Psychologist Ole Ivar Lovaas developed ABA in the 1960s, based upon behaviorism. ABA doesn’t “cure” autism but helps children with autism better understand the rules and expectations of a world that oftentimes seems inconsistent, incoherent and frustrating to them. Caregivers and teachers at school and parents use ABA to help understand how to best support their children’s development.
Although early versions of ABA included negative reinforcement for unwanted behavior, the current version of ABA uses positive reinforcement to help foster desired behavior. ABA has garnered criticism for its intention to force children on the spectrum to behave in ways socially and academically acceptable rather than to consider autism an example of neurodiversity.
For some people, some behaviors manifested by their autistic neurodiversity hamper their ability to learn and function. That’s why ABA can prove helpful for some.
“ABA definitely has a lot of positives,” said Susan L. Scharoun, Ph.D., associate professor in the department of psychology at Le Moyne College in Syracuse and psychologist with Elmcrest and Toomey Residential Services in Syracuse. “It’s used very successfully with some children.
I can’t say it’s a one-size-fits-all or every child with autism will benefit.

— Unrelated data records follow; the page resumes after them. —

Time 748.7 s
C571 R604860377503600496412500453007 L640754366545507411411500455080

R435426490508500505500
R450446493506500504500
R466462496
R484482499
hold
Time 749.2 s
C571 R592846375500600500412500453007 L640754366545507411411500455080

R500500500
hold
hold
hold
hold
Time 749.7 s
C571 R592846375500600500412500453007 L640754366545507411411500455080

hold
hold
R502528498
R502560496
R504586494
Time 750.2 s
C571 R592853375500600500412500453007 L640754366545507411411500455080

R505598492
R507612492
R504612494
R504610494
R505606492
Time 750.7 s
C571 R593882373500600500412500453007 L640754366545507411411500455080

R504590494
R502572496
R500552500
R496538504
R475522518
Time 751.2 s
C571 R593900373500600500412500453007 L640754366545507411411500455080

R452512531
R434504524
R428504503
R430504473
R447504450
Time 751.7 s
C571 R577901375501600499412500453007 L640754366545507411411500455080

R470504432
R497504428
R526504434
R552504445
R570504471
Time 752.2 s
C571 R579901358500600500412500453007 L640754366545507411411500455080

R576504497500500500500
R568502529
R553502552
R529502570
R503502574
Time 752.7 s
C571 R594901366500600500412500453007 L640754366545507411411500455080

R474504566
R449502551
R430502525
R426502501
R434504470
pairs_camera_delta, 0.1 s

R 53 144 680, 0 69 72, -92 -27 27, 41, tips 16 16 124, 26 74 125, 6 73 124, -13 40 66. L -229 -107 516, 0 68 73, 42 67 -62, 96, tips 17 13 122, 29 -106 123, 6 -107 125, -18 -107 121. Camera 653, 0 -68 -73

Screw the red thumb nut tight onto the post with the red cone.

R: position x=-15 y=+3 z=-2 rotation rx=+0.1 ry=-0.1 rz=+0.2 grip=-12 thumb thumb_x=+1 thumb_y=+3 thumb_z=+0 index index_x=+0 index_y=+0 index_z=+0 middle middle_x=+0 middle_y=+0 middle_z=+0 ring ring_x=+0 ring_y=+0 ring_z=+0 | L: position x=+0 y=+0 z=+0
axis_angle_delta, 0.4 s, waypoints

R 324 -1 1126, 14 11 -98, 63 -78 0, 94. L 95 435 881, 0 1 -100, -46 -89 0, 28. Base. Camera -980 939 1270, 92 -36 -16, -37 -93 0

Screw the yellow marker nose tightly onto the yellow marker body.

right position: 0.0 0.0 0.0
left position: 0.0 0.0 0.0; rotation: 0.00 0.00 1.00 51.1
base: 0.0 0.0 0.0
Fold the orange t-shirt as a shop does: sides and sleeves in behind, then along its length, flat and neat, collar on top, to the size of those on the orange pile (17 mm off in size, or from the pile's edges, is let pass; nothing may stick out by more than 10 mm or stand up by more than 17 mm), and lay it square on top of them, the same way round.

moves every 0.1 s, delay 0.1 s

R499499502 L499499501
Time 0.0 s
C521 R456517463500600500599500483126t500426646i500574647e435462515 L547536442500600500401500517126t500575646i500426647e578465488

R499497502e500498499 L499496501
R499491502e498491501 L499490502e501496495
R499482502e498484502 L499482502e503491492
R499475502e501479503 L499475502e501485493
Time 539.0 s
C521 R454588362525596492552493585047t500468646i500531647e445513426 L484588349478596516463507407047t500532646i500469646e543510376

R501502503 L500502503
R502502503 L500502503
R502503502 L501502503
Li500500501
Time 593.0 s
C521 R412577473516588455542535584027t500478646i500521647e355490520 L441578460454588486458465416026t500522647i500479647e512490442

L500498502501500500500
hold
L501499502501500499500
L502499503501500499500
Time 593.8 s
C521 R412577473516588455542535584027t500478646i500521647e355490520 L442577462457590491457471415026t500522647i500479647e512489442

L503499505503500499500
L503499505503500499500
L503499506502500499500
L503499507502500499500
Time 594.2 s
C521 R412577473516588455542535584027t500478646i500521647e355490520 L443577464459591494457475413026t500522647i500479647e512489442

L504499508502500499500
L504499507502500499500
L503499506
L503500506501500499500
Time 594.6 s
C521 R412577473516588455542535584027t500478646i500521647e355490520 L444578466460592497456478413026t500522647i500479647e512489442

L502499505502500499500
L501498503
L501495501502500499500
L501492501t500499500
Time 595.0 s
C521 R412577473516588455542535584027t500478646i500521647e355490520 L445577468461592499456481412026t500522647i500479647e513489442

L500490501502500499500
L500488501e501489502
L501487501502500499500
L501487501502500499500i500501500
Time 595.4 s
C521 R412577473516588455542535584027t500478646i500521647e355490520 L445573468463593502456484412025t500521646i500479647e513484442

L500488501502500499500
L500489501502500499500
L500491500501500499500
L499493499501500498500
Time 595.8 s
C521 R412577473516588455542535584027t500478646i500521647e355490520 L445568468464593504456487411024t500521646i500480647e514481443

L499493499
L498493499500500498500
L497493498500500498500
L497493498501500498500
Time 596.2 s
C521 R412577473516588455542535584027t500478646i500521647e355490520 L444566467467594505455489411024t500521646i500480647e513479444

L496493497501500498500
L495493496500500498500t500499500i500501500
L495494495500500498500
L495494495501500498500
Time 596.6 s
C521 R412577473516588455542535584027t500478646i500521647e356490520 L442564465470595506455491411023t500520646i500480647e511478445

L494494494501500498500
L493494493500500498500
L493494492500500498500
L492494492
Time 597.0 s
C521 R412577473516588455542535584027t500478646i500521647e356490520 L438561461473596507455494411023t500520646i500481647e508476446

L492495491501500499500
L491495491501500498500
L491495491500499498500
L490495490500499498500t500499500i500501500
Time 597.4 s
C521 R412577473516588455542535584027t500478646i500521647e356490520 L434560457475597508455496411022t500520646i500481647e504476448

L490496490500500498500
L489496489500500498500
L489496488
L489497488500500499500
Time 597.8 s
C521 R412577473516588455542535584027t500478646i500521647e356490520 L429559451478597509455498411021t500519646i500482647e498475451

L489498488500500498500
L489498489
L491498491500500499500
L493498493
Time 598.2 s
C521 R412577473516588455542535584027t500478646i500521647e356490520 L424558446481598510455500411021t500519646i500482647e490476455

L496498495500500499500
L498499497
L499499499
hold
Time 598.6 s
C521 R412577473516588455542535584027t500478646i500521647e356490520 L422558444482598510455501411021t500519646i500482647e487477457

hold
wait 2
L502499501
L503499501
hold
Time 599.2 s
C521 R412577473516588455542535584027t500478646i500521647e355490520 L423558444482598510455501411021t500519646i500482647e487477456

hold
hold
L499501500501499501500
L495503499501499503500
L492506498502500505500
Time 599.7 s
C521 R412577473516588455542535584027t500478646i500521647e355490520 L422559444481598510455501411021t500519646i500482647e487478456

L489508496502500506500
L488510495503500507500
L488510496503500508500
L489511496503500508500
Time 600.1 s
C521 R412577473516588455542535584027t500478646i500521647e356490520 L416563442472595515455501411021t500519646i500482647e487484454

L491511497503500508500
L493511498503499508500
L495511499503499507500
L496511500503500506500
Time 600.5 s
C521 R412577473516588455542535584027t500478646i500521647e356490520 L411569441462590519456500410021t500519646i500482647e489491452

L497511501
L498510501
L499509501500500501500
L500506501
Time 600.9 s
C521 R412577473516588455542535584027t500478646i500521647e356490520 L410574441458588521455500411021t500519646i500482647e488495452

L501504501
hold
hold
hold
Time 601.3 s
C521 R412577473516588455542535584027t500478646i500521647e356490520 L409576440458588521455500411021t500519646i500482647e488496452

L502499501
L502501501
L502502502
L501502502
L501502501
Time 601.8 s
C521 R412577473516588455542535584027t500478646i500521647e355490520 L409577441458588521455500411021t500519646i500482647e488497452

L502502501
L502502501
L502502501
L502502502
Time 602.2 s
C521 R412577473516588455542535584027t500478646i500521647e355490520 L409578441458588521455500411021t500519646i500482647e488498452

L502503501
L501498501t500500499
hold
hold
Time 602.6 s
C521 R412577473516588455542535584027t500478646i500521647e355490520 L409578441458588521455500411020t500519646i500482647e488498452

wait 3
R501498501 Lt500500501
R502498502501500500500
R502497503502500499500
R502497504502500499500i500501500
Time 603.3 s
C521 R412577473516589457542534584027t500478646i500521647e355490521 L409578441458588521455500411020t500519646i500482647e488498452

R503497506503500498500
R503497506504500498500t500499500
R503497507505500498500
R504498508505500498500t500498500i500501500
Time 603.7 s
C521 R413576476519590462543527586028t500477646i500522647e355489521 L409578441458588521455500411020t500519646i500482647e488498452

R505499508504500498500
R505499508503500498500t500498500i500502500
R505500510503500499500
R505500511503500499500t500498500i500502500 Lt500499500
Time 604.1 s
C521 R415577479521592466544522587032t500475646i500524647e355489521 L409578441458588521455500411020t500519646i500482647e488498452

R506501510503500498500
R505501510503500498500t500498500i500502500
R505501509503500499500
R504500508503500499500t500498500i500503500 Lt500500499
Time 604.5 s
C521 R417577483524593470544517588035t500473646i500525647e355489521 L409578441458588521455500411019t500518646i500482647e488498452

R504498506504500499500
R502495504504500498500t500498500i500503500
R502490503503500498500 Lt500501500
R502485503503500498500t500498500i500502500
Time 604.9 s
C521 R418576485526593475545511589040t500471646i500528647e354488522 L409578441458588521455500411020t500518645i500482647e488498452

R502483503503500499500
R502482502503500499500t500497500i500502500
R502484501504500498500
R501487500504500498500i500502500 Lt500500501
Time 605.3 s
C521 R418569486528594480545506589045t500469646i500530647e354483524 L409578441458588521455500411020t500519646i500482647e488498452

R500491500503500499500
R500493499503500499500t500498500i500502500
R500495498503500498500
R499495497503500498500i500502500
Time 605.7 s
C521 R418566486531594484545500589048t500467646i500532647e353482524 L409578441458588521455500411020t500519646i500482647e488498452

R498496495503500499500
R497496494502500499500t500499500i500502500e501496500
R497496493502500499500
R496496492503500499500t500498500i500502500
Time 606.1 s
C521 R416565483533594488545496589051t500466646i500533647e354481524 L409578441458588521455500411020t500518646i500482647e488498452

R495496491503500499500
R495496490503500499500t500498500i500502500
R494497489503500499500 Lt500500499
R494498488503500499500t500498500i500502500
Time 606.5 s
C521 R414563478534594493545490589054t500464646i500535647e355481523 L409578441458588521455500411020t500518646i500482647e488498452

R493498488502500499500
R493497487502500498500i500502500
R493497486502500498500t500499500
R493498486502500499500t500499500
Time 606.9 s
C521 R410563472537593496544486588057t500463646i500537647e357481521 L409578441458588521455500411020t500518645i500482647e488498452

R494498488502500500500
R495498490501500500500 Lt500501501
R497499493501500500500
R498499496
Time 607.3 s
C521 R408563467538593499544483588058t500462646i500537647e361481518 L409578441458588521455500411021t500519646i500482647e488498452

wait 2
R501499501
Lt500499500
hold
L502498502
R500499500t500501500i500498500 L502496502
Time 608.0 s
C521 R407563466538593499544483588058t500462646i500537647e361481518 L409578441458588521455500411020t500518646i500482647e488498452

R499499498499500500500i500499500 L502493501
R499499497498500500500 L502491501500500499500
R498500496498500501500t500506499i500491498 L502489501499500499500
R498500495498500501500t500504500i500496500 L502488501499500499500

It does come across as ‘everyone’ benefits.”
Tracking behaviors, antecedents and environmental factors is very time consuming. Scharoun said that some parents hire people to work with their children with ABA because it takes so much time.
“The vast majority of times, it’s successful when they have self-stimulating or self-injurious behaviors,” she said. “They often address those behaviors by altering the consequences. It focuses on the consequences: what does it give that child?”